Tomó de sobre la mesa el libro que contenía las cartas y, sin echarse nada encima salió de la habitación. Sus pasos no vacilaron. Nada crujió en el pasillo, ni las maderas del suelo ni la puerta. Se movía completamente en silencio.

Esperé dos minutos, examinando la medalla que había recibido: un disco de bronce mate que llevaba en un lado el relieve de una cabeza con una corona de laurel, como la de un emperador romano, y en el otro una muchacha ataviada con una túnica que abrazaba una urna sobre un adornado pedestal. Alrededor de la cabeza imperial había una inscripción que decía: Josef Xiaze Poniatowski. Alrededor de la muchacha con la túnica estaban las palabras que ya había oído aquella tarde: «Zyl dla oyczyzny, umarl dla slawy». ¿Poniatowski? ¿Qué es lo que sabía de él? Un mariscal napoleónico emparentado con el último rey de Polonia, un gran jefe miliar y un fracasado político al que Napoleón le negó la ansiada corona polaca. Bonaparte le engañó, no se restauró Polonia como nación, y hasta en el apresuradamente concebido Ducado de Varsovia, a Poniatowski solamente se le dio el ministerio de la guerra. Murió espléndidamente en una de las campañas napoleónicas, olvidado por el emperador, cuyo trono estaba empezando ya a tambalearse. No fue Bonaparte, sino sus propios compatriotas polacos los que habían acuñado esta medalla, inscribiéndola con las palabras «Vivió para su patria, murió por su honor». Esta medalla debía tener un gran atractivo para ciertos emigrantes polacos contemporáneos, pero no para mí. Era inexacta, falsa ¿Por qué honor? ¿De quién? También los traidores han muerto por su honor, incluso Eróstrato. Sonreí interiormente ante el sentimiento con el que se me había entregado la medalla. ¿Cuándo y cómo podía llegar a serme de utilidad?

Me la metí en el bolsillo y, sin echar una mirada a los cadáveres, salí de la habitación. La puerta de la calle estaba entreabierta, chirriando sobre sus goznes. Me encontré en una calle vacía, con el repiqueteo del agua sobre el asfalto y la amarillenta luz de las farolas brillando entre las gotas de lluvia. De nuevo corrí al otro lado de la calle, hasta el alero bajo el que se encontraba Leszczycki. Aún estaba allí, contemplando los chorros de agua que danzaban frente a una luz.
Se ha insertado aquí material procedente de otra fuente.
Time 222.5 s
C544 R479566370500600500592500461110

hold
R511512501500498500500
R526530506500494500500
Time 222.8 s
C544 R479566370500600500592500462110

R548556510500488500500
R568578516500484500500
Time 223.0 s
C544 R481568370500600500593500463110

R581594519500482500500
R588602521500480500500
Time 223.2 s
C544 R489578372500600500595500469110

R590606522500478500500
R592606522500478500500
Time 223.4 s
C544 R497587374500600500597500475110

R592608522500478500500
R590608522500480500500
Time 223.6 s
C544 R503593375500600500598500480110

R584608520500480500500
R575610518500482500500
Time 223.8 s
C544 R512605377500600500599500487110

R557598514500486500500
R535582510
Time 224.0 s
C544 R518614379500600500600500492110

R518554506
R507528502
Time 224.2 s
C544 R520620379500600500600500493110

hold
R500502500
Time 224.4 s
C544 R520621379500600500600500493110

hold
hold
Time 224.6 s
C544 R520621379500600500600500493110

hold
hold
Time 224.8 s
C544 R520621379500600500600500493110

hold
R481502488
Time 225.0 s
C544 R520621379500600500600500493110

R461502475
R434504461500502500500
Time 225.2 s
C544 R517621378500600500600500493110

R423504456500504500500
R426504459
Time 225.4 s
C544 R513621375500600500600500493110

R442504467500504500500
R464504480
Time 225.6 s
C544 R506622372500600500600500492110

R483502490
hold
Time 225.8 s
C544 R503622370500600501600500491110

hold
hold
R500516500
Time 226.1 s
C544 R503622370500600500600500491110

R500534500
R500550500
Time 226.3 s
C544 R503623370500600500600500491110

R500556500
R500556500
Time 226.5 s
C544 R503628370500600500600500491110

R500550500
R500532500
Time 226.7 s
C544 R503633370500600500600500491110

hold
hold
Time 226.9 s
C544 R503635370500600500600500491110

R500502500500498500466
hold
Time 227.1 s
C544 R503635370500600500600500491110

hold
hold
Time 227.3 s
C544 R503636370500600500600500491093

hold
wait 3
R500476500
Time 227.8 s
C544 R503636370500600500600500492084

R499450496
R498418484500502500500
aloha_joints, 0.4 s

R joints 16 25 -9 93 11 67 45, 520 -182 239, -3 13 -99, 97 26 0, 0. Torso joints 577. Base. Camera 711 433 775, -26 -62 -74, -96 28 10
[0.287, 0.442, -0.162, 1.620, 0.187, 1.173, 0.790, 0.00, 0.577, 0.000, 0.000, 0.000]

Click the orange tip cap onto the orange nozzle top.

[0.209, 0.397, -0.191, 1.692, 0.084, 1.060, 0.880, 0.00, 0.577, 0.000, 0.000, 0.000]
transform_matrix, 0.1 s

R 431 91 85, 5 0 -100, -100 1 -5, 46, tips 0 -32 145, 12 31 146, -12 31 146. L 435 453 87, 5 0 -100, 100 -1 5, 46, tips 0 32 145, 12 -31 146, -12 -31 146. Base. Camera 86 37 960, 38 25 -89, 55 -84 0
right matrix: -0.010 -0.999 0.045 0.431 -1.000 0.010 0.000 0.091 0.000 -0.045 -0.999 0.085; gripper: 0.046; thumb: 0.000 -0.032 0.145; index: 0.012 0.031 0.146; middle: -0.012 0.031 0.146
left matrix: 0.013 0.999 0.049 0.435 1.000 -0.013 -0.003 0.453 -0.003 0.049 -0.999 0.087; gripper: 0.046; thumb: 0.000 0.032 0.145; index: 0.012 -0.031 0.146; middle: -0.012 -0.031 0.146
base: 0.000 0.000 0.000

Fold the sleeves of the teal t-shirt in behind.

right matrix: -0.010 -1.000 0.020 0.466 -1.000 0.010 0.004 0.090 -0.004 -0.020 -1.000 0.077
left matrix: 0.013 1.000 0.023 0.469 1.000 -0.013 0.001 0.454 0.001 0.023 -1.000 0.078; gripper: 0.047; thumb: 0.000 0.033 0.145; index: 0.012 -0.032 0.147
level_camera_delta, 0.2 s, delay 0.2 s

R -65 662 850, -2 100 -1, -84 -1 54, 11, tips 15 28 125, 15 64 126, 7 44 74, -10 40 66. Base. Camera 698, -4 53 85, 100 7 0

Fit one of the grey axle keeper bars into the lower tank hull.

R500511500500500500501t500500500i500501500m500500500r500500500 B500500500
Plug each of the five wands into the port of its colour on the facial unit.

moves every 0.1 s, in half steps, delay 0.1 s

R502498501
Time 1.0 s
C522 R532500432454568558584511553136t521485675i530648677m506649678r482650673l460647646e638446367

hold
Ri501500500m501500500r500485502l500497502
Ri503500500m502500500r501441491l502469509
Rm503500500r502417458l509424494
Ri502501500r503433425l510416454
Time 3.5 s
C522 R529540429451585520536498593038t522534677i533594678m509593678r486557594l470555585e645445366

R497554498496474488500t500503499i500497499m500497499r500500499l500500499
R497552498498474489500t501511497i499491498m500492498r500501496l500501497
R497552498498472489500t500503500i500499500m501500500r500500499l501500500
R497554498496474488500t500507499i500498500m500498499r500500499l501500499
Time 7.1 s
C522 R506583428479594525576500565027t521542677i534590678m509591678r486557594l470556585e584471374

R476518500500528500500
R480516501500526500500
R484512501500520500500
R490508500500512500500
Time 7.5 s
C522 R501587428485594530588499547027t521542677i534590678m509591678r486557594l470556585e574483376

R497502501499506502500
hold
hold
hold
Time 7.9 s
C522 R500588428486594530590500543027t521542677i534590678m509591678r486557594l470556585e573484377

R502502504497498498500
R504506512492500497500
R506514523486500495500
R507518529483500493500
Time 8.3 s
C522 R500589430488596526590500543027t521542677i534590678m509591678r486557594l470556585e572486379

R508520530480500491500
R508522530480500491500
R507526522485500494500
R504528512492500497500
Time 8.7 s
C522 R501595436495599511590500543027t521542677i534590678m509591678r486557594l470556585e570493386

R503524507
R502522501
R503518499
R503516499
Y de nuevo me pareció que la cortina de lluvia se duplicaba, como si yo fuera un hombre que lo ve todo doble tras sentirse sobrecogido por un vértigo.

Miré mi reloj: las diez menos cinco. ¡Qué extraordinario! Pero si al menos había pasado media hora con Ziga. Me llevé el reloj al oído. Seguía funcionando.

—Aún llueve —dijo Leszczycki sin mirarme—. Y no hay taxis.

—Allí hay uno. Vamos —dije, y me adelanté para parar al taxi mientras surgía de la oscuridad.

—Yo no voy —dijo, rehusando—. No me gustan los coches amarillos.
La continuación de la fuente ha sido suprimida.